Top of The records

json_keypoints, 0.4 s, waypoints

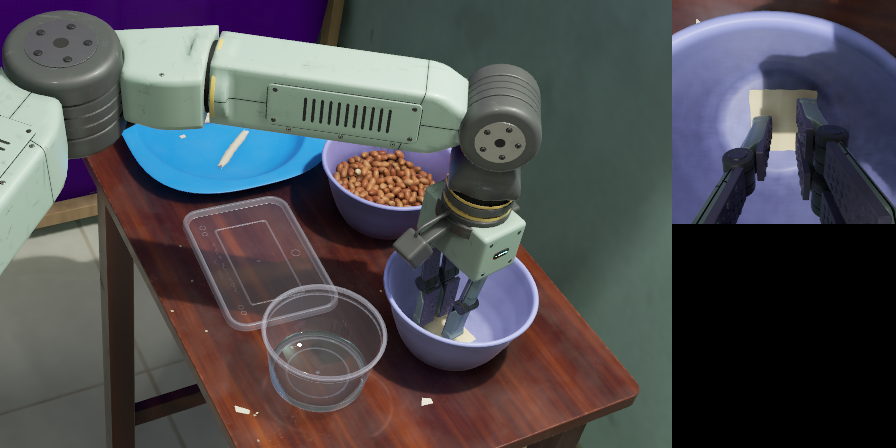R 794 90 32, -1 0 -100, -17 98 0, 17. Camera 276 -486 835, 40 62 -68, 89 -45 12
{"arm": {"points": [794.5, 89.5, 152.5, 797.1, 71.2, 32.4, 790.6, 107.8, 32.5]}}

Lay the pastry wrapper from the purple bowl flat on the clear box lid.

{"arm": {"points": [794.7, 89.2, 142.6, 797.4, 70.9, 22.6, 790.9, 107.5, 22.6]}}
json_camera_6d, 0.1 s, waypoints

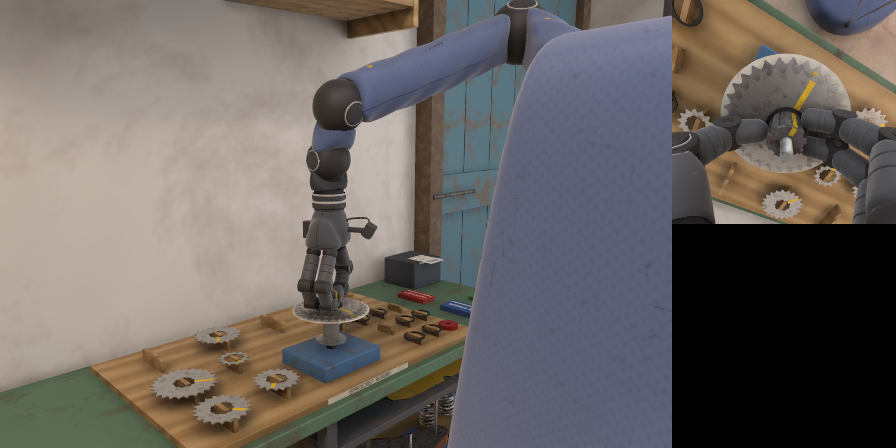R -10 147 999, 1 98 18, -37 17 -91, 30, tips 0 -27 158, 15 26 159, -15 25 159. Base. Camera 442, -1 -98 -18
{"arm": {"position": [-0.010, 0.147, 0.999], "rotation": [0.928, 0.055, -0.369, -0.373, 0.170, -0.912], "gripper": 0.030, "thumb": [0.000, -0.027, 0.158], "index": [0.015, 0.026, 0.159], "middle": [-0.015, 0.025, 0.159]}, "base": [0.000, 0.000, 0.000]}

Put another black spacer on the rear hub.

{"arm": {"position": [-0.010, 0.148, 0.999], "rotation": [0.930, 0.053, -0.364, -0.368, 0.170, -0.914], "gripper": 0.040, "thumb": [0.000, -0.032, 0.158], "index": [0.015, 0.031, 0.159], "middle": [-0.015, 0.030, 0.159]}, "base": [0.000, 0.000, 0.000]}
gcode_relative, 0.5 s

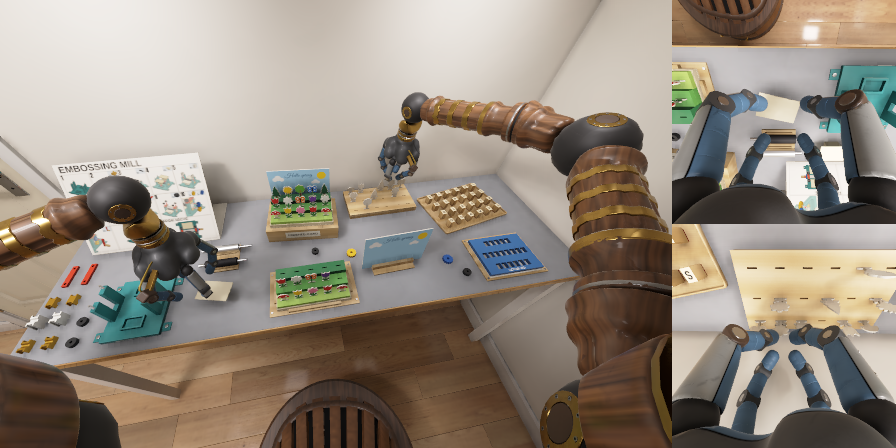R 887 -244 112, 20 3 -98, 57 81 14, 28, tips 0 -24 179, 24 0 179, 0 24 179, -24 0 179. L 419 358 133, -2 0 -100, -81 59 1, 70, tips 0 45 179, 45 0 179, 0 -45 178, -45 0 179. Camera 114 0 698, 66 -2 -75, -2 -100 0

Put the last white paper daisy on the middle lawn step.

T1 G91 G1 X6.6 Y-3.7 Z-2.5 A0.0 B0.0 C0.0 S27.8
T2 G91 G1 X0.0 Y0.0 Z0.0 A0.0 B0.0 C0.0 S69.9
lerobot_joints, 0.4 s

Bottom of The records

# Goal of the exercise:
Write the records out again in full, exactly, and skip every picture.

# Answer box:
json_keypoints, 0.4 s, waypoints

R 794 90 32, -1 0 -100, -17 98 0, 17. Camera 276 -486 835, 40 62 -68, 89 -45 12
{"arm": {"points": [794.5, 89.5, 152.5, 797.1, 71.2, 32.4, 790.6, 107.8, 32.5]}}

Lay the pastry wrapper from the purple bowl flat on the clear box lid.

{"arm": {"points": [794.7, 89.2, 142.6, 797.4, 70.9, 22.6, 790.9, 107.5, 22.6]}}
json_camera_6d, 0.1 s, waypoints

R -10 147 999, 1 98 18, -37 17 -91, 30, tips 0 -27 158, 15 26 159, -15 25 159. Base. Camera 442, -1 -98 -18
{"arm": {"position": [-0.010, 0.147, 0.999], "rotation": [0.928, 0.055, -0.369, -0.373, 0.170, -0.912], "gripper": 0.030, "thumb": [0.000, -0.027, 0.158], "index": [0.015, 0.026, 0.159], "middle": [-0.015, 0.025, 0.159]}, "base": [0.000, 0.000, 0.000]}

Put another black spacer on the rear hub.

{"arm": {"position": [-0.010, 0.148, 0.999], "rotation": [0.930, 0.053, -0.364, -0.368, 0.170, -0.914], "gripper": 0.040, "thumb": [0.000, -0.032, 0.158], "index": [0.015, 0.031, 0.159], "middle": [-0.015, 0.030, 0.159]}, "base": [0.000, 0.000, 0.000]}
gcode_relative, 0.5 s

R 887 -244 112, 20 3 -98, 57 81 14, 28, tips 0 -24 179, 24 0 179, 0 24 179, -24 0 179. L 419 358 133, -2 0 -100, -81 59 1, 70, tips 0 45 179, 45 0 179, 0 -45 178, -45 0 179. Camera 114 0 698, 66 -2 -75, -2 -100 0

Put the last white paper daisy on the middle lawn step.

T1 G91 G1 X6.6 Y-3.7 Z-2.5 A0.0 B0.0 C0.0 S27.8
T2 G91 G1 X0.0 Y0.0 Z0.0 A0.0 B0.0 C0.0 S69.9
lerobot_joints, 0.4 s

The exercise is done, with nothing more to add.